Group crafts year-round for premature babies


Columbus Dispatch

COLUMBUS

When Ohio State hosts Michigan in Ohio Stadium on Saturday, Kacie and Chris Waugh will watch the football game on television at the nearby Wexner Medical Center.

The Grove City couple will be in the OSU neonatal intensive-care unit tending their newborns — quadruplets Dylan, Jackson, Millie and Owen — who, like their parents, will exude Buckeye pride.

All the tiny patients in the unit, in fact, have been outfitted for the past two weeks in OSU hats, sleep sacks, onesies or bootees and covered in Buckeye blankets and quilts.

“They’re recruiting them young,” joked Mr. Waugh, a 31-year-old who works at the hospital in information technology.

The handmade items came courtesy of Touching Little Lives, a nonprofit organization that crafts baby necessities year-round — including the seasonal Ohio State-themed items recently donated to some of the 48 hospitals and clinics that the agency serves throughout the state.

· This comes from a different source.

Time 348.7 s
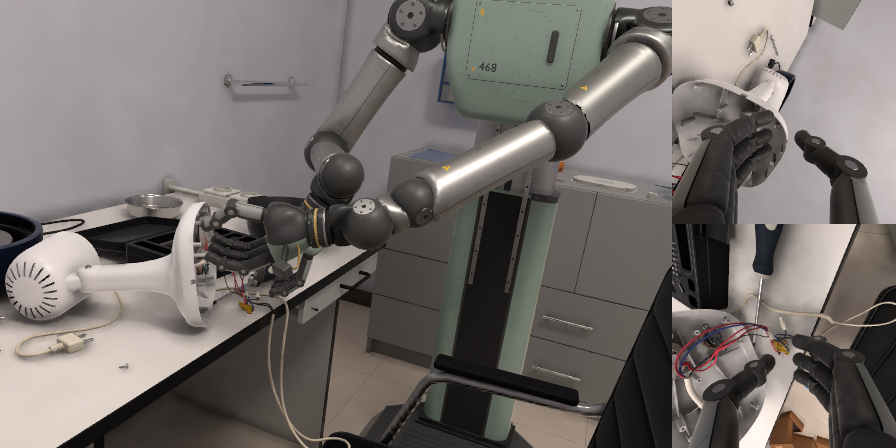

“It’s very nice for people to do that for the babies in the NICU, especially since we’re at Ohio State,” said Mrs. Waugh, a 26-year-old lawyer who received an undergraduate degree from the university. “It will be very festive in here.”

Touching Little Lives, founded in 2000 by a Circle-ville woman, has about 110 regular volunteers throughout central Ohio who dedicate thousands of hours annually to making handmade items for preemies such as the Waugh quadruplets as well as newborns from low-income families.

By year’s end, the organization expects to donate its 1-millionth item.

Last year, it gave more than 31,000 blankets, bootees and hats to hospitals.

“Everything we give goes home with the family,” said treasurer Sally Bricker, a longtime volunteer with four stepchildren. “It’s not the hospital’s inventory. It’s not washed and given to another patient.”

The basement of her home in Groveport is filled with bags of brightly colored finished garments and shelves of fabric featuring fire engines, pink bows and other prints.

The special-education teacher runs three of the six work groups in the Columbus area that meet monthly to sew and assemble items. The chairwoman in Lancaster, retired nurse Linda Marshall, leads the other three.

Volunteers also work independently to finish products or create pieces to be assembled later. Some women buy their own supplies; donations and grants cover the rest.

Bricker describes the operation as a “pony express.”

“There’s one gal who cuts out 6- to 8-inch squares. They go to a group in Chillicothe that makes the quilt tops; then another group puts the backs on.”

At a meeting, some volunteers might only attach snaps to bibs and onesies, and others might only tie fleece blankets. The women also are encouraged to be creative — a reason that many get involved.

“You don’t have to come and do what we say,” Bricker said. “Do what you’re good at.”

Marshall started sewing for the group in 2006, after she retired from Nationwide Children’s Hospital. Since then, her responsibilities — much like Bricker’s — have “boomeranged.”

“I just enjoyed it,” Marshall said. “After our founder [Marianne Doty] retired and left the state, somebody had to do it.”

Besides the social outlet of the work, Marshall said, she relishes the joy that the items offer. Bricker often is reduced to tears, she said, by the heartfelt thank-you notes and email she receives from parents.

Jeannie Toops, a NICU nurse at the Wexner Medical Center, has seen firsthand how much people appreciate the gifts.

“Typically, to get to the NICU, it’s been a very traumatic couple of hours — couple of days — for the parents,” Toops said. “It’s nice to know someone is thinking of them.”

Given the intimidating tubes and monitors used in the unit, she said, quilts and blankets bearing ducks or teddy bears help warm the environment. And clothes that actually fit the preemies and have special snaps that allow wires help facilitate the bonding experience for babies and parents.

“It puts a human touch on the NICU,” Toops said.

The items have practical uses, too: The quilts help keep incubators dark and “soundproof,” and serve as identifiers for parents. Sleep sacks promote safe-sleeping habits; and babies in clothes can regulate their body temperatures sooner, decreasing their time in incubators.

Not until last fall did Touching Little Lives make a concerted effort to go “scarlet and gray” ahead of the OSU-Michigan game.

“We always like to do something to keep our volunteers interested,” Bricker said. “Different projects like this let their creative juices flow.”

Plus, she reasoned, OSU gifts would be even more of a keepsake for many families.

The Waugh children — who arrived Nov. 5 at 32 weeks, weighing 2 pounds 14 ounces (Millie) to 4 pounds 4 ounces (Jackson) — provide a case in point.

When they finally make it home — their parents hope that day arrives before Christmas — the Buckeye quilts and other items will remain with them for a long time, Mrs. Waugh said.

“We’ll probably use them in their room,” she said. “[And] they’ll be a nice memory for them to have when they’re older.”